No improvement in U.S. GDP in Q4 2008, as it plummeted at a -6.2% annual rate, with large declines in consumer spending, investment, and exports, the U.S. Commerce Department announced Friday.
It's the U.S. economy lowest GDP rate since the -6.4% plunge in Q1 1982 -- another era that saw a sever recession, the Reagan Recession. A Bloomberg News survey had expected Q4 2008 GDP to decline -5.4%. The U.S. economy grew a scant 1.1% for all of 2008 -- or well below capacity.
Investment, export declines weigh
The U.S. Government characterized business investment, -21.1%, and exports, -23.6%, as "substantially weaker" in Q4 2008. Consumer spending fell -4.3% in the quarter. In current dollars, U.S. GDP fell to a $14.2 trillion annualized rate in Q4 2008. Further, if GDP falls by more than 4.0% in Q1, it would the first back-to-back -4% declines in GDP since 1947.

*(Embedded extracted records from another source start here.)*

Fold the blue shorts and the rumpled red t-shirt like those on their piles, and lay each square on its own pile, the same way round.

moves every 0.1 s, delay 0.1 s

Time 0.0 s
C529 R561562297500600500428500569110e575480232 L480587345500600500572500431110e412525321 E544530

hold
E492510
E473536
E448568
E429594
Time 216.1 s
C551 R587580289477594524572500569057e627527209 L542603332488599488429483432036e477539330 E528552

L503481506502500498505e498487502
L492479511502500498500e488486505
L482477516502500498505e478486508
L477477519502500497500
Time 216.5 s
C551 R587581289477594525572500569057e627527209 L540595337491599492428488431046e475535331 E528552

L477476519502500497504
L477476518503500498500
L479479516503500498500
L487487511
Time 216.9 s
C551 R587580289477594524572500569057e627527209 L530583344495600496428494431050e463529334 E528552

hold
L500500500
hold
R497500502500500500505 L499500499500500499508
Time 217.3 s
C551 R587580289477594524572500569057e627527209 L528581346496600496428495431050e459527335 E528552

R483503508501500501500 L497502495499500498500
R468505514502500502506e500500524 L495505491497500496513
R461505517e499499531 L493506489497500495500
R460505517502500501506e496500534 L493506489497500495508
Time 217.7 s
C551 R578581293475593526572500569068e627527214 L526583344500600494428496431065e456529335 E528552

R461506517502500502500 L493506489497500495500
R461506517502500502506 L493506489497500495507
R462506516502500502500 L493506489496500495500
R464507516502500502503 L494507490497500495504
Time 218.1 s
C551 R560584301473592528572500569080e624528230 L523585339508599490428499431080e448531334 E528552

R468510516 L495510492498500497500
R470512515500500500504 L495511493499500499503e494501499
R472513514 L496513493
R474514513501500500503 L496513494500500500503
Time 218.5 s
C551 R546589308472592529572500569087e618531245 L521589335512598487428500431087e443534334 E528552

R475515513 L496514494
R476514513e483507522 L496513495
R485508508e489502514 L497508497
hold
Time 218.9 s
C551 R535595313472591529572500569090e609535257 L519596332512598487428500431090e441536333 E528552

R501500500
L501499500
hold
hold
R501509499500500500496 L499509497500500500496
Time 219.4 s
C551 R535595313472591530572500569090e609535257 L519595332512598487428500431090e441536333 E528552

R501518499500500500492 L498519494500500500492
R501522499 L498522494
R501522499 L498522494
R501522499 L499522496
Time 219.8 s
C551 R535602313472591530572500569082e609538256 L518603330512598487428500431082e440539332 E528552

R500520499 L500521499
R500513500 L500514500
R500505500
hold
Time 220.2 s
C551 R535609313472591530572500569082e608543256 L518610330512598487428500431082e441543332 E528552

Economic Analysis: With the poor Q4 GDP performance, investors should expect the recession, which began in December 2007, to continue at least the end of Q3, and most likely to the end of 2009. The reason? Consumer spending, which accounts for 60-65% of the U.S. economy, shows little sign of rebounding. Hence, look for continued, sizable lay-offs, and downward revisions to quarterly and full-year revenue and earnings estimates for most large corporations -- all negatives for the U.S. stock market through at least the end of Q2.